Hop, skip and a jump: CU-Boulder researchers reveal molecular search patterns
Like an albatross scanning for pods of squid in a vast ocean, molecules on solid surfaces move in an intermittent search pattern that provides maximum efficiency, according to new research from the University of Colorado Boulder.
While this behavior had been proposed theoretically, CU-Boulder researchers have made the first experimental observations of this phenomenon, providing a gateway for potential improvements in fields ranging from medical diagnostics to chemical production.
"Cutting-edge technologies like lab-on-a-chip devices and biosensors rely on molecules quickly and effectively interacting with the targets they're seeking," said Professor Daniel Schwartz of the Department of Chemical and Biological Engineering. "By better understanding exactly what's happening at the molecular level, we can enhance or engineer technologies that operate faster and more efficiently. Possible outcomes might include a more robust response to disease markers, a less wasteful technique for commercial chemical production or any number of other advances."

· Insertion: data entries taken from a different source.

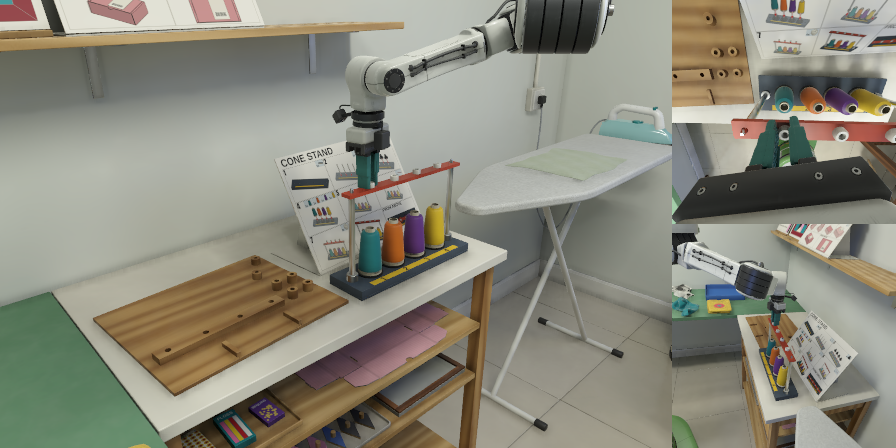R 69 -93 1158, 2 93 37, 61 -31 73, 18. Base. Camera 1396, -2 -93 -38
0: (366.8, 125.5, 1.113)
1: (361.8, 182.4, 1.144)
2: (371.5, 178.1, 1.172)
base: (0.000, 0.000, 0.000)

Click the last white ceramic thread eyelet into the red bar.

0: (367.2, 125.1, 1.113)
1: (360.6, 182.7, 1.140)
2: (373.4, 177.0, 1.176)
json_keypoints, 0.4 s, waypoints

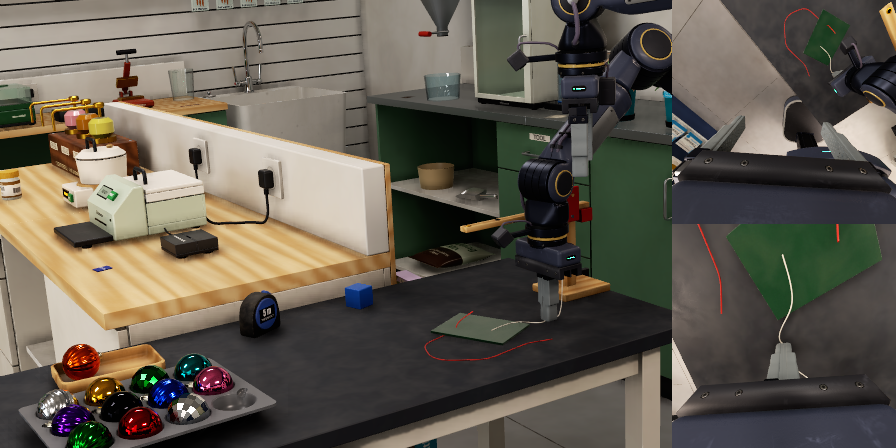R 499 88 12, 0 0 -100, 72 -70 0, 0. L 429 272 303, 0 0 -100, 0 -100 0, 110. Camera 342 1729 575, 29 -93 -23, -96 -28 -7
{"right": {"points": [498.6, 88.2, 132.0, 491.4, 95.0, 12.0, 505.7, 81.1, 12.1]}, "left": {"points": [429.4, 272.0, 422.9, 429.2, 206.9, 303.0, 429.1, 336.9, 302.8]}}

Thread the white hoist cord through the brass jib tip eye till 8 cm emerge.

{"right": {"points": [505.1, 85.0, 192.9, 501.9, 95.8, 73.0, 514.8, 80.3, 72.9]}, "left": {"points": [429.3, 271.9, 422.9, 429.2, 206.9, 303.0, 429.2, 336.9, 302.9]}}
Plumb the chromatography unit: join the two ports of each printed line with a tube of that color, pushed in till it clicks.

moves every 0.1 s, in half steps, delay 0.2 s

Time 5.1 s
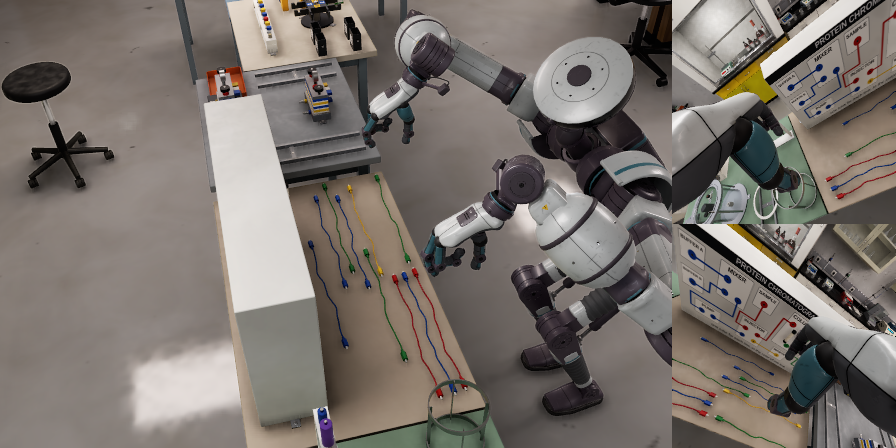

The research, conducted by Schwartz and Jon Monserud, a PhD candidate in the Department of Chemical and Biological Engineering, was recently published in the journal Physical Review Letters.
In nature and society, everything from predatory animals to submarine-seeking ships has developed search strategies where slow, localized searches alternate with long, non-searching movements to explore vast areas where targets are sparse, Schwartz said. When prey is abundant, a simple random walking method is a better way to make connections.
Researchers wondered if molecules would behave the same way.
To examine the theory, researchers used single-molecule tracking to directly observe the search process of DNA on surfaces decorated with complementary DNA and witnessed periods of slow motion punctuated by fast hops through an adjacent liquid phase.
By measuring how long it took for each molecule to find its target, researchers determined that the tiny particles were indeed using the same intermittent-flight foraging techniques as a shark hunting for prey or a honeybee seeking nectar. This strategy allowed them to find targets more than 10 times faster than they would have using a simple random walk search.
"It's an incredible coincidence that molecules are exhibiting the same counterintuitive methods that animals and humans have evolved or chosen to use," said Monserud. "We can exploit this coincidence to improve a wide range of technologies."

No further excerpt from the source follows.